Realism vs surrealism in gaming

As video game technology continues to improve at an exponential rate, games themselves seem to come  closer and closer to reality. Take a look at any cutscene coming out of big AAA developers like Naughty Dog, incredibly detailed the characters and environments are. As a result of these technological improvements, we are beginning to see more and more games striving for realism, be it Red Dead Redemption 2 requiring you to eat, sleep and do chores for your camp, or something like ARMA 3, which grants you dozens of keybindings so you can accurately interact with military equipment.
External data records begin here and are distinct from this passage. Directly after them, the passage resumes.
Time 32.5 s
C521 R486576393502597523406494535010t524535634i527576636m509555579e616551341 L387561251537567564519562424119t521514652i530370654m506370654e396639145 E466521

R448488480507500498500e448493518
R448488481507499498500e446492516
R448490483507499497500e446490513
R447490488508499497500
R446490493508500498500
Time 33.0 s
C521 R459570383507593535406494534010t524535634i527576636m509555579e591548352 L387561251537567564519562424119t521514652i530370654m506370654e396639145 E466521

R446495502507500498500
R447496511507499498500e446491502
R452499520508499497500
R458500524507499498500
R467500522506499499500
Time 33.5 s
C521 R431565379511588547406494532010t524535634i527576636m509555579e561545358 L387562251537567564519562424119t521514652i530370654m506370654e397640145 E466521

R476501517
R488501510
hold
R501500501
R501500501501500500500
Although, realism in games isn’t a new concept. Shenmue—developed by Sega for the Dreamcast in 1999—was a groundbreaking game in terms of realism. The game focused on intricately recreating the feel and detail of a small Japanese town, with a persistent world running on a day and night cycle. Everything ran as it would in the real world; people had daily schedules; shops had opening and closing times; buses had their own timetables and, at some point in the game, the protagonist picks up a part-time job moving crates between warehouses at the docks. The game truly focuses on the mundane day-to-day actions to create a believable and immersive world, drawing the players into the details. While this focus was incredibly divisive for players, the game achieved a cult following and had a sequel in 2001, with a third entry planned after a successful crowdfunding campaign in 2015. Furthermore, Shenmue is credited with pioneering various staples in the video game industry, such as quick-time events and an open world.

Shenmue, however, was not the first game to focus on the mundane to create a feeling of realism, an earlier example can be found in Desert Bus. Magicians Penn & Teller worked on a Sega CD game in 1995 called Penn & Teller’s Smoke and Mirrors, and while it would ultimately be unreleased, a playable version circled the internet in 2005. This game was a collection of several ‘scam minigames’ designed to trick the friends of whoever bought the game. One of these was Desert Bus, in which the player must drive a bus—in real time—from Tucson, Arizona to Las Vegas, a trip that takes eight hours of playtime to complete, and as the bus spends the journey slightly veering to the right the player must stay with the game for the entire eight hours to make sure that the bus doesn’t completely veer off-road. Of course there are some liberties taken, compromising the realism, such as the road being completely straight and there being no traffic or passengers on the bus, but while it’s clearly played off as a joke and not an earnest attempt, the game is almost a dictionary definition of realism.

The opposite side of the realism coin came about in the 1920s with the surrealist movement. Artists took to creating works that showed not what we actively saw, but instead what the unconscious wished to express. This almost century old movement has inspired all types of creators since is conception and video game developers are no exception.

Psychonauts, developed by Double Fine and first released in 2005 on PC, Xbox and PS2, is a game so clearly inspired by the surrealist movement. From the iconic design of the game—with each level being a creation of the subconscious and the fears or memories buried within—down to the very plot itself, where protagonist, Raz, must use his psychic abilities to enter the minds of other characters helping them to overcome their issues. The game even has an area named the Collective Unconscious, a direct reference to the surrealist movement.

Perhaps this innovative approach to game design was a mistake, seeing that Psychonauts was a commercial failure. Was it down to the surrealist ideals? Or perhaps it simply wasn’t marketed correctly? Regardless—much like Shenmue—Psychonauts gathered a cult following that continues to champion the game to this day and with a sequel due in the next year, perhaps a more mainstream interest in the series will be born.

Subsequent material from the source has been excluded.